FAQ’s

What if I do not have insurance?
If you do not have insurance, you will be responsible for all billed charges. Payment can be made via check, money order, or major credit card. If you are unable to pay your bill in full, payment plans are available.

Why did my insurance company mail the check to me?
Different insurance companies have different policies regarding reimbursement for services rendered. Some insurance companies choose to reimburse the patients directly, instead of sending the payments to the medical providers. It is your responsibility to forward payment, and your explanation of benefits. Failure to remit payment from your insurance may constitute insurance fraud, and will be subject to referral to a collection agency.

Why should I have to pay for your service; don’t I pay taxes for this?
Contrary to popular belief, tax dollars do not cover utilization costs for medical transportation. Most fire and EMS organizations primarily rely on insurance reimbursement for the services that they provide. The cost of vehicles, insurance, facilities, fuel, medical equipment, training and supplies have escalated dramatically in recent years. But the insurance companies continue to reduce payments, and make their processes harder and more confusing. Your payment helps to secure the continued survival, and ongoing quality, of the emergency medical service in your community.

Why do volunteer organizations charge for these services?
Volunteerism in the United States has been steadily declining for over a decade, and is at an all time low where calls for emergency service would go unanswered. Many fire and EMS organizations have been forced to pay personnel to cover the hours when volunteers are not available, and when state regulations require minimum staffing levels.

Why didn’t I get a bill?
When medical transportation providers obtain all of the necessary information, and patient authorizations, we are able to submit invoices directly to the insurance company for the patient. We are frequently able to complete the billing process without involving the patient with the claims filing process. If this is the case, you may not receive a bill. You will likely receive an explanation of benefits from your health insurance carrier when they have paid your claim.
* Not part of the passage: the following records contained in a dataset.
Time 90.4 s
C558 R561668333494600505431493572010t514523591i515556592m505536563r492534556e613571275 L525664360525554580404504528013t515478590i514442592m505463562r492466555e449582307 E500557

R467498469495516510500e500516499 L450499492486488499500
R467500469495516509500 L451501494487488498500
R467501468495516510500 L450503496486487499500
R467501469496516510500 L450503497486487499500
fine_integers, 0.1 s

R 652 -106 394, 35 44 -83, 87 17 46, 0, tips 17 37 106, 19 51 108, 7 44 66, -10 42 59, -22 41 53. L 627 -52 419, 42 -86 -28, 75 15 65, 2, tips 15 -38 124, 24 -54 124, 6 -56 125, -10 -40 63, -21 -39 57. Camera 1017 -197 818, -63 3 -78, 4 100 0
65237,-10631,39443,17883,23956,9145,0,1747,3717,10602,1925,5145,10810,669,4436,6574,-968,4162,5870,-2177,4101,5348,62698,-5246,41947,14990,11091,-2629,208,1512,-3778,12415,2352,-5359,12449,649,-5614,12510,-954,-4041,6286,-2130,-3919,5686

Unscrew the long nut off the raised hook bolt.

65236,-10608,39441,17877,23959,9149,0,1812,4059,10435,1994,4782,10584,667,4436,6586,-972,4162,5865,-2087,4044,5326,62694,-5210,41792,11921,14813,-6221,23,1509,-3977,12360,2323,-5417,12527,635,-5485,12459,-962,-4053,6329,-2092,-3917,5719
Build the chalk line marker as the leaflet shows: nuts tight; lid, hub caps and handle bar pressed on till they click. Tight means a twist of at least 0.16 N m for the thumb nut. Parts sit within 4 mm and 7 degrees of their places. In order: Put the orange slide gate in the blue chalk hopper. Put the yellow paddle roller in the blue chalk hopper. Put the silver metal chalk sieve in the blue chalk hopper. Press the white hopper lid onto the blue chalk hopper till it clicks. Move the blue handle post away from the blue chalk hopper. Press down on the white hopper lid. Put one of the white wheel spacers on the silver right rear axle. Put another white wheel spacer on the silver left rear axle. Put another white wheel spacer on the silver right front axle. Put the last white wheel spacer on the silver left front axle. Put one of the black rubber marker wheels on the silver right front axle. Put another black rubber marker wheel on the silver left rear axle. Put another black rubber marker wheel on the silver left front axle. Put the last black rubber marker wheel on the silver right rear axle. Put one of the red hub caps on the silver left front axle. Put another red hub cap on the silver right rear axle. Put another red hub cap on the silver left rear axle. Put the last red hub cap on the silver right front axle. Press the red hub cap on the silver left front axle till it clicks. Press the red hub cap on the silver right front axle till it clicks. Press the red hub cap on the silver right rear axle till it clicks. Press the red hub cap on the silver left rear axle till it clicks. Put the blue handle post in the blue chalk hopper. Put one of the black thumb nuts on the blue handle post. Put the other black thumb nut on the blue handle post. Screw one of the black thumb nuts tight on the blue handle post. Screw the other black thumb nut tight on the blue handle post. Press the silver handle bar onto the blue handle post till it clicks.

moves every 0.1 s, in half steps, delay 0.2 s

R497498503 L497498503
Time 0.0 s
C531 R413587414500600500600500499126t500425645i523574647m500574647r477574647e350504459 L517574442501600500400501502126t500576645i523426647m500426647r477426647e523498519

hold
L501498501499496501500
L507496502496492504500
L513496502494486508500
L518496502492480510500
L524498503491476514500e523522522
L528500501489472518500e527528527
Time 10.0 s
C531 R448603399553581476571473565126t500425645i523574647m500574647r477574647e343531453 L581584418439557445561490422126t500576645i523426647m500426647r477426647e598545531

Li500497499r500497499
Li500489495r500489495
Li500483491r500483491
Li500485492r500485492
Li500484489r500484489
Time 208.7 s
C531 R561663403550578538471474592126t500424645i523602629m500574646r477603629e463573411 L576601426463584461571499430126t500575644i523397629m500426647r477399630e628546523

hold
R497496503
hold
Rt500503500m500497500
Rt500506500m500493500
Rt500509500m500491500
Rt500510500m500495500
If you would like a copy of the bill for your records, just let us know and we will be happy to mail it to you.

Why did the fire department or another ambulance respond to my emergency?
In many parts of the United States, it is not uncommon to have the fire department respond to EMS calls to provide additional personnel, and in some cases more rapid care until an ambulance arrives. Similarly, many EMS systems work on a tiered response system whereby both basic life support (BLS) and advanced life support (ALS) providers simultaneously respond depending on the nature of the emergency. ALS services, are staffed by Paramedics, and can administer medications, insert breathing tubes, and start IV’s among other life saving skills. In essence, they bring the Emergency Room right to your doorstep. BLS services exist in many communities and are staffed by Emergency Medical Technicians (EMT). BLS personnel are limited, by specific state laws, as to what procedures they may perform, so in many cases an ALS service may assist them in providing you with the highest possible care.

If Paramedics provide the highest level of care, why aren’t they sent on all emergencies?
ALS services are limited in number, and cover a large service area. They rely on local, BLS ambulances, to provide immediate life-saving interventions until an ALS service can reach your emergency and support the BLS ambulance crew.

I pay an annual subscription to my local ambulance, why do I have to pay at all?
Ambulance subscription programs are immensely popular because they provide EMS services with a major source funding to support capital equipment projects such as new vehicles and costly equipment. These annual programs also benefit the program participants (i.e. subscribers) by limiting the financial liability for the services that are rendered. For a modest annual fee, the subscription limits your “out of pocket” expense, thus saving you significant, unexpected, financial burden.

Why don’t ambulance services do their own billing?
It’s the job of the EMS service to provide you with excellent emergency service, and ambulance billing is far too complex for services to tackle themselves. In most cases, the billing function is outsourced to a billing vendor that specializes in the ever-changing regulations and complex procedures that are associated with getting your claim paid.

My insurance company didn’t pay my claim, so what do I do now?
Insurance companies offer a wide variety of benefits, but in some cases ambulance transportation is not covered. In some cases, your claim must be “medically necessary” in the eyes of the insurance company before they will pay. Many appeal processes exist that enable EMS billers to request that your claim be reevaluated upon submission of additional documentation. Only after all claim appeals are exhausted will you be held financially responsible for the services that you received.

I was in an automobile accident but was not injured; why did I receive a bill?
It is not uncommon for an ambulance to be summoned to the scene of an auto accident where, thankfully, apparent injuries did not result in the need for medical transportation. However, many times accident victims do ask EMS crews to “evaluate” them for possible injury.